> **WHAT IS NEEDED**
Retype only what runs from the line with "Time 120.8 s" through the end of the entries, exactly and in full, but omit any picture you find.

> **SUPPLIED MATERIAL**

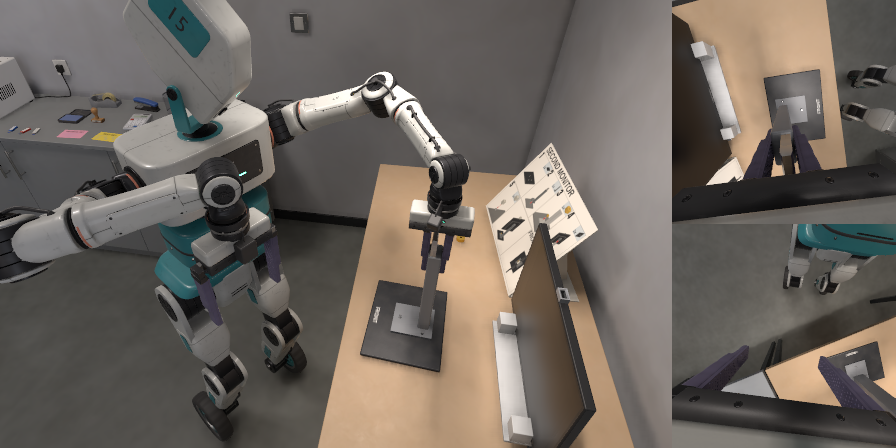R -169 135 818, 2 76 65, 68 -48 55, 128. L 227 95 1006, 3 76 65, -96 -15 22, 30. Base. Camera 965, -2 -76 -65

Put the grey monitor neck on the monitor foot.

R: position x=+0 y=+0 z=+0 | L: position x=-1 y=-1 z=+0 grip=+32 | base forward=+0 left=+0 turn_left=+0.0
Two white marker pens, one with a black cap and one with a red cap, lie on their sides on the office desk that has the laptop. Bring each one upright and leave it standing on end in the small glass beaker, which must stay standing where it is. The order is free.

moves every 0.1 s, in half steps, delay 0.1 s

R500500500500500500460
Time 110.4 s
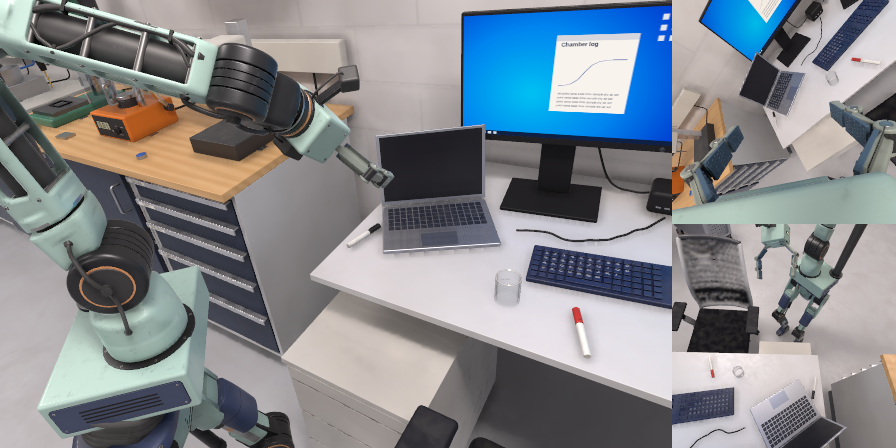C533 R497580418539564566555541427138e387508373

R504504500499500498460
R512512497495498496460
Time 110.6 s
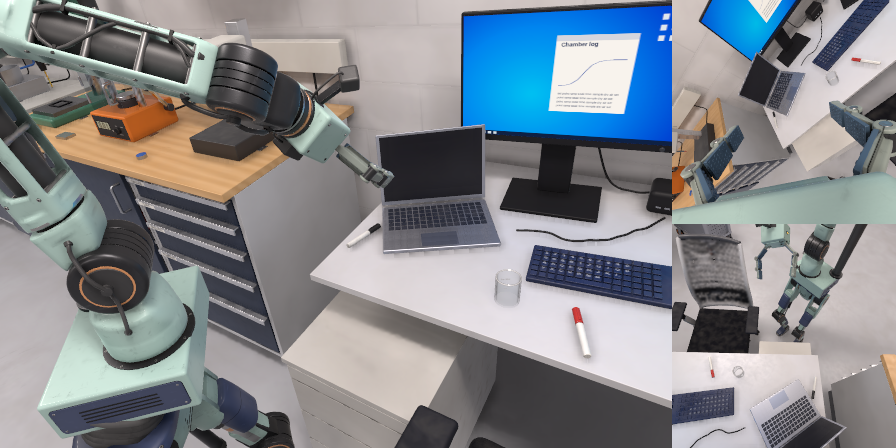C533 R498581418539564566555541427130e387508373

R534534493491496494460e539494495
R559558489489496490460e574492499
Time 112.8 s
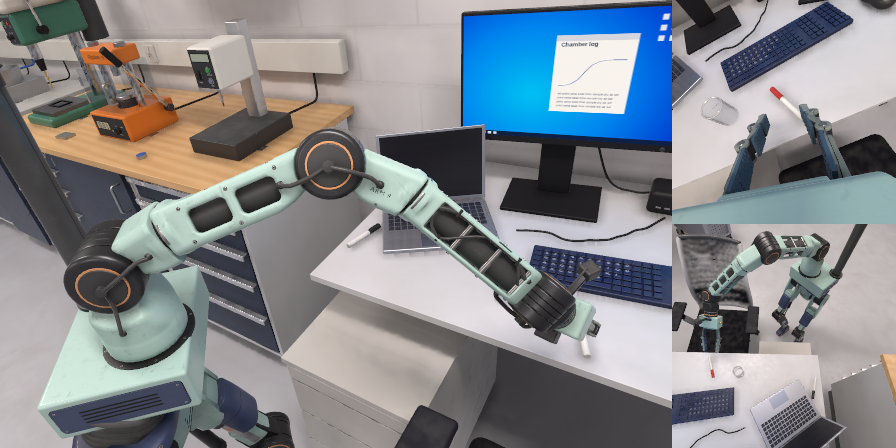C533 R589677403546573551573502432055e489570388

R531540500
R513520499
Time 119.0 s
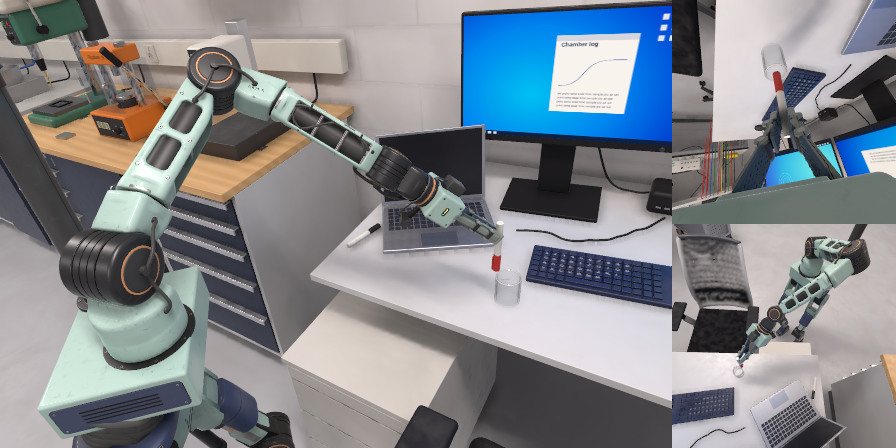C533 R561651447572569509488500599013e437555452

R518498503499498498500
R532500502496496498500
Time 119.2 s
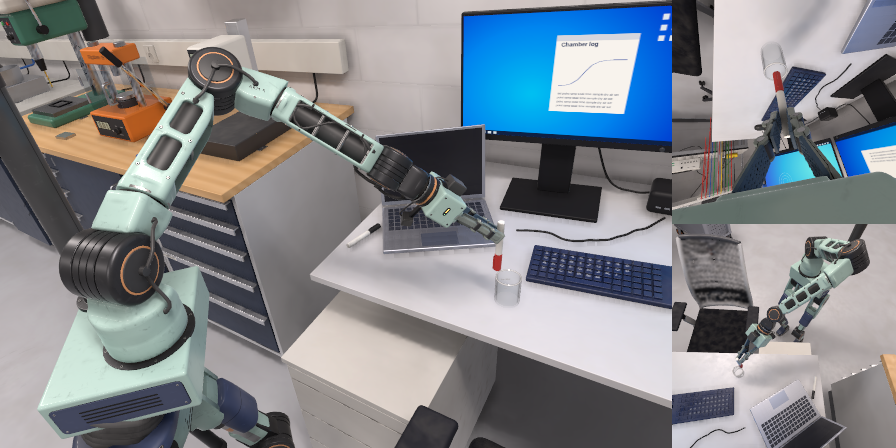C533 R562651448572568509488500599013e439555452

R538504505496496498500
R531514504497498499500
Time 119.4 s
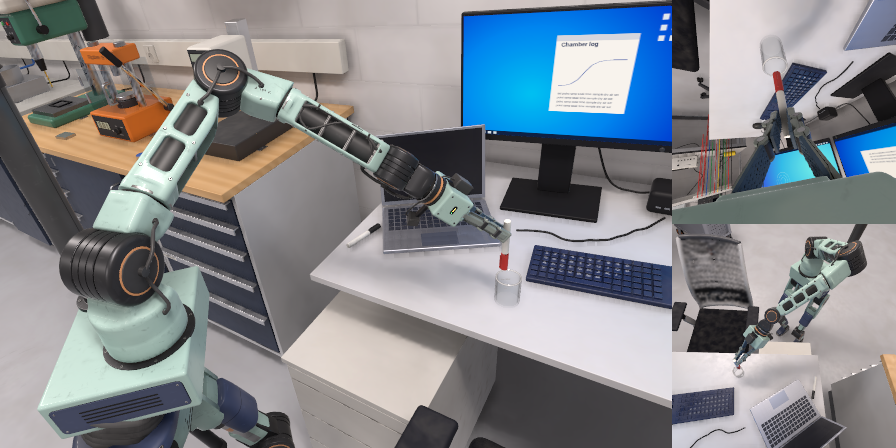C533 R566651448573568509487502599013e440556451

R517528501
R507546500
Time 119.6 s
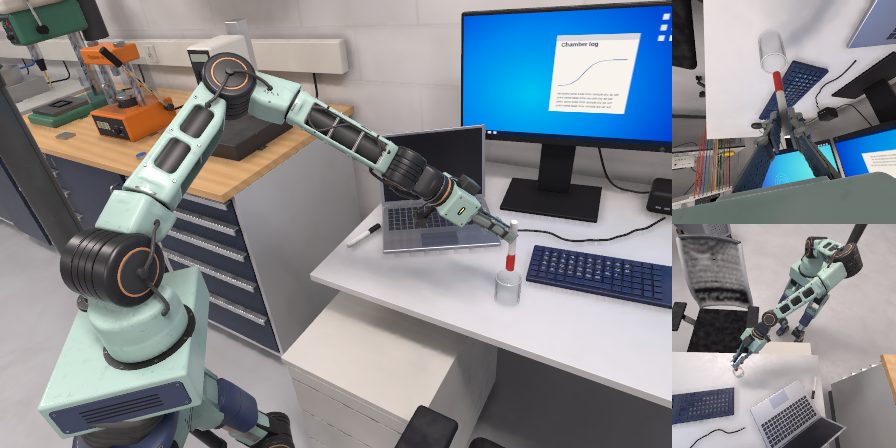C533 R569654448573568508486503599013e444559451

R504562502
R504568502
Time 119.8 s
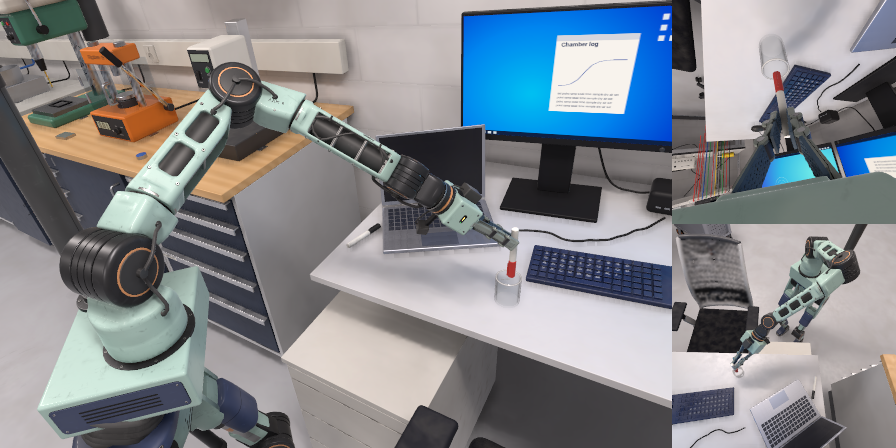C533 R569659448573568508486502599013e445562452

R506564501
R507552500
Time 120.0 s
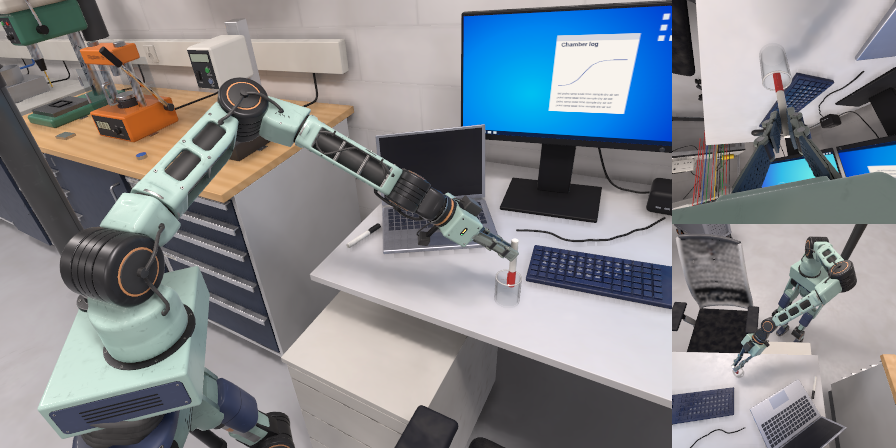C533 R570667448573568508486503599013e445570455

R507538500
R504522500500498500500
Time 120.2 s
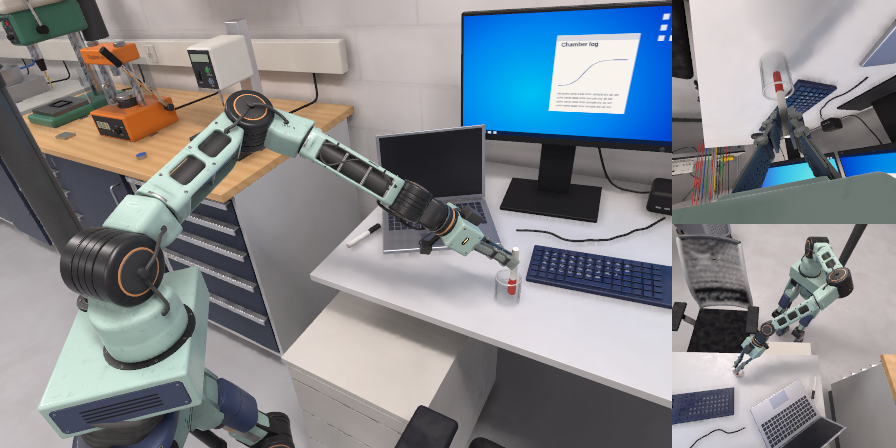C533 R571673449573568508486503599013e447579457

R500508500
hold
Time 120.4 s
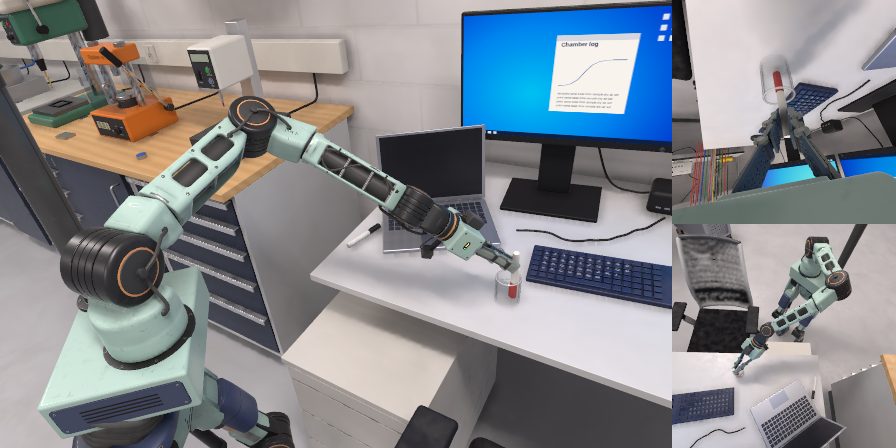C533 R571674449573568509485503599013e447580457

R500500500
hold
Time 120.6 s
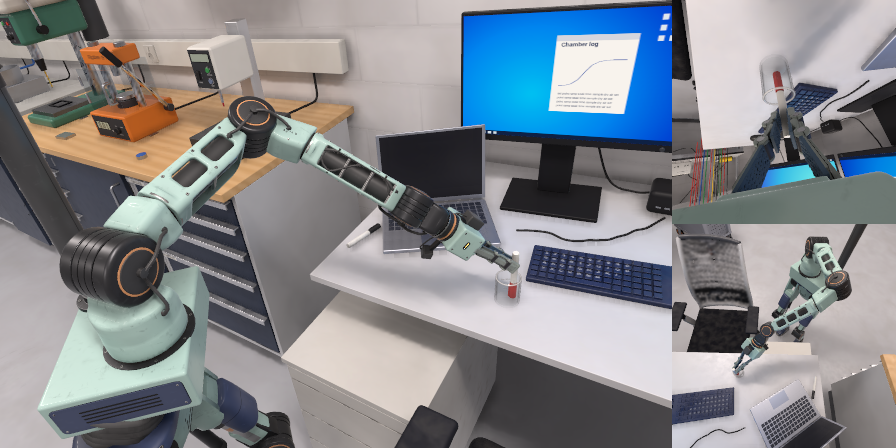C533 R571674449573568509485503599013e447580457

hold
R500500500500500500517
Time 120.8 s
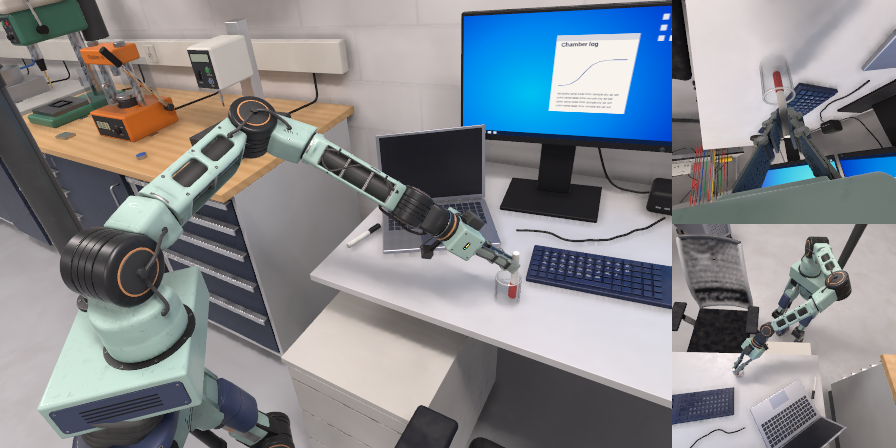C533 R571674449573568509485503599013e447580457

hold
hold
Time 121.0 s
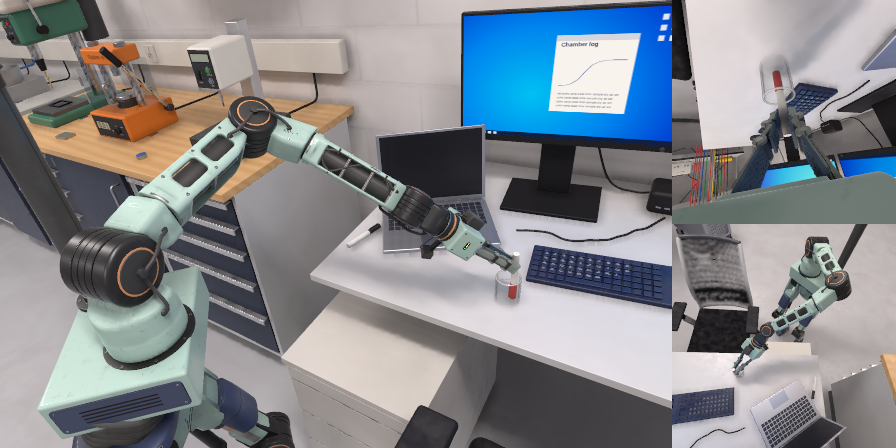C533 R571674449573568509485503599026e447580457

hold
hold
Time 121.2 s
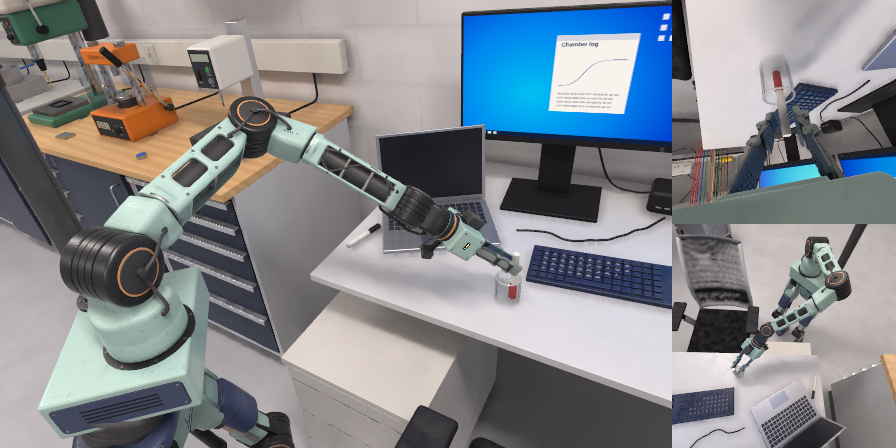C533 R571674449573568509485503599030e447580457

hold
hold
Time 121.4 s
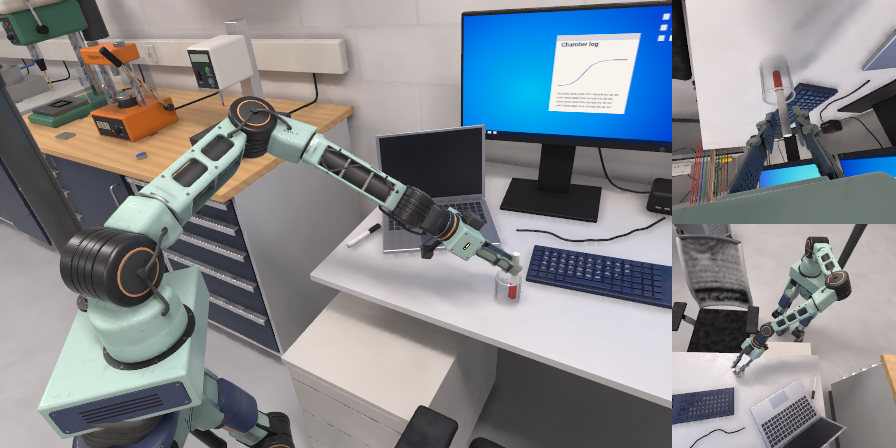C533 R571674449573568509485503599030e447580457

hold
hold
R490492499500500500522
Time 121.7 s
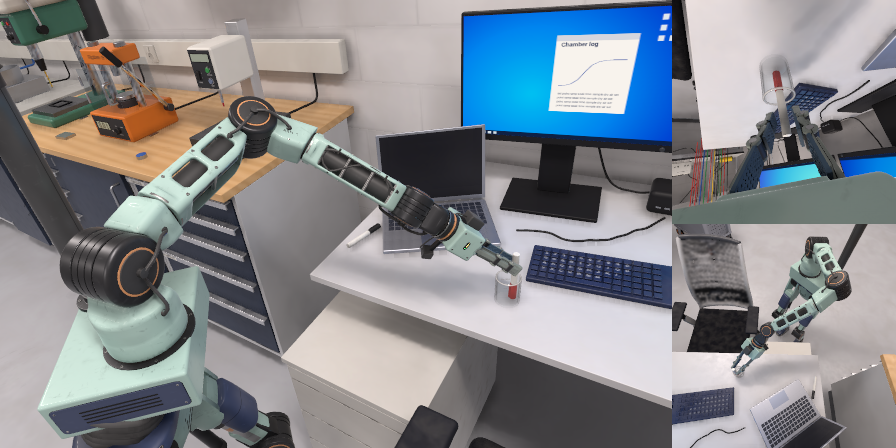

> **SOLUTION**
Time 120.8 s
C533 R571674449573568509485503599013e447580457

hold
hold
Time 121.0 s
C533 R571674449573568509485503599026e447580457

hold
hold
Time 121.2 s
C533 R571674449573568509485503599030e447580457

hold
hold
Time 121.4 s
C533 R571674449573568509485503599030e447580457

hold
hold
R490492499500500500522
Time 121.7 s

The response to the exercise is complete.